CV, therefore, produces two sets of identities in which, on the one hand, white subjects are in charge and able to find a solution to violence, while on the other, people of color are either perpetrators or passive victims of violence. By drawing the line between the ‘normal’ and the ‘pathological’ according to markers of ‘race’, negative stereotypes are reinforced and marginalized individuals living within zones ‘contaminated’ by violence are stigmatized. CV, therefore, hides a racialized discourse behind the supposedly value-free scientific language it deploys. By classifying already marginalized groups as ‘at risk-populations’, and depicting white professionals as the solution, CV produces a narrative of white hegemony as one of its key effects.

CV shows that the medicalization of violence needs to be critically questioned, as it delegitimizes alternative explanation to violence, locates violence biologically within the individual thereby reducing violence to apolitical factors and actions, and draws boundaries between the ‘normal’ and the ‘pathological’ according to markers of race.
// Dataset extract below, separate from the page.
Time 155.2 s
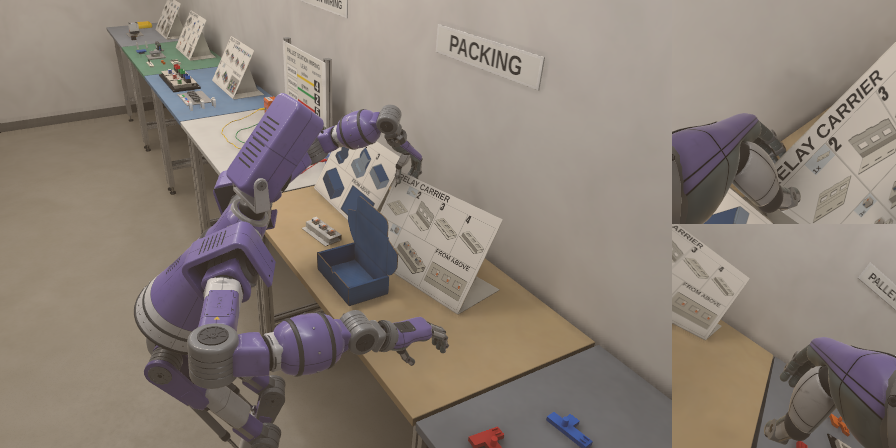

The CV model therefore brings to our attention some of the costs and trade-offs that need to be considered when thinking about implementing a public-health-based approach to violence prevention.

 

Malte Riemann is a senior lecturer in the Department of Defence and International Affairs at the Royal Military Academy Sandhurst. His fields of interest include the privatisation of war, the medicalization of security, and the historicity of non-state actors.

Disclaimer: The views expressed here are the author’s and do not necessarily reflect the opinions of the Royal Military Academy Sandhurst, the Ministry of Defence, or any other United Kingdom government agency.